Preparation and biological properties of a novel composite scaffold of nano-hydroxyapatite/chitosan/carboxymethyl cellulose for bone tissue engineering

Abstract

In this study, we report the physico-chemical and biological properties of a novel biodegradable composite scaffold made of nano-hydroxyapatite and natural derived polymers of chitosan and carboxymethyl cellulose, namely, n-HA/CS/CMC, which was prepared by freeze-drying method. The physico-chemical properties of n-HA/CS/CMC scaffold were tested by infrared absorption spectra (IR), transmission electron microscope(TEM), scanning electron microscope(SEM), universal material testing machine and phosphate buffer solution (PBS) soaking experiment. Besides, the biological properties were evaluated by MG63 cells and Mesenchymal stem cells (MSCs) culture experiment in vitro and a short period implantation study in vivo.
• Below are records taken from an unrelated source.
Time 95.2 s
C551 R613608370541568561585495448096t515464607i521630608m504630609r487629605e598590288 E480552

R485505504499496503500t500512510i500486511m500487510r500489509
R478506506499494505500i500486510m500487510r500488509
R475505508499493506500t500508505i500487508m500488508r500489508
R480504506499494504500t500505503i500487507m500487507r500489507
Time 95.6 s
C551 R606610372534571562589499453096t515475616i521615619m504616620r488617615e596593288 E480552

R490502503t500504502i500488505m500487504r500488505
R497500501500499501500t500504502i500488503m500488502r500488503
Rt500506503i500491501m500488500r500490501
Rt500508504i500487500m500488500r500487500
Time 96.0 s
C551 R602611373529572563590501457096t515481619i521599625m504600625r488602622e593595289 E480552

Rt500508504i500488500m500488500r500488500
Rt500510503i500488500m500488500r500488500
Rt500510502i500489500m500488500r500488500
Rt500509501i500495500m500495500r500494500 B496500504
The results show that the composite scaffold is mainly formed through the ionic crossing-linking of the two polyions between CS and CMC, and n-HA is incorporated into the polyelectrolyte matrix of CS-CMC without agglomeration, which endows the scaffold with good physico-chemical properties such as highly interconnected porous structure, high compressive strength and good structural stability and degradation. More important, the results of cells attached, proliferated on the scaffold indicate that the scaffold is non-toxic and has good cell biocompatibility, and the results of implantation experiment in vivo further confirm that the scaffold has good tissue biocompatibility. All the above results suggest that the novel degradable n-HA/CS/CMC composite scaffold has a great potential to be used as bone tissue engineering material.

Figure 1

IR spectra of a)pure n-HA, b) n-HA/CS/CMC, c) pure CMC and d) pure CS.

Figure 2

The TEM photograph of n-HA/CS/CMC composite.

Figure 3

The SEM microstructure of n-HA/CS/CMC composite scaffold.

Figure 4

The weight loss of n-HA/CS/CMC composite scaffold as the function of time in PBS.

Figure 5

Phase-contrast microscopy photographs of MG63 and MSCs on the n-HA/CS/CMC composite scaffold after in vitro culture for different days (a) 4 day for MG63, (b) 7 days for MG63, (c) 4 days for MSCs, (d) 7 days for MSCs. (S, scaffold; C, cells).

Figure 6

MTT assay for proliferation of MG63 and MSCs on the n-HA/CS/CMC composite scaffold after in vitro culture for different days(a) MG63, (b) MSCs.

Figure 7

Histological sections optical micrographs of n-HA/CS/CMC composite scaffolds harvested at different times after implantation. Scaffolds stained with H&E at (a) 2 weeks, (b) and (c) 4 weeks. Scaffolds stained with Masson's trichrome at (d) 2 weeks, (e) and (f) 4 weeks. (S, scaffold; M, muscle; C, collagen; BV, blood vessels.)

Figure 8

The SEM microstructure of n-HA/CS/CMC composite scaffold harvested at different times after implantation in muscle (a) 2 weeks, (b) 4 weeks.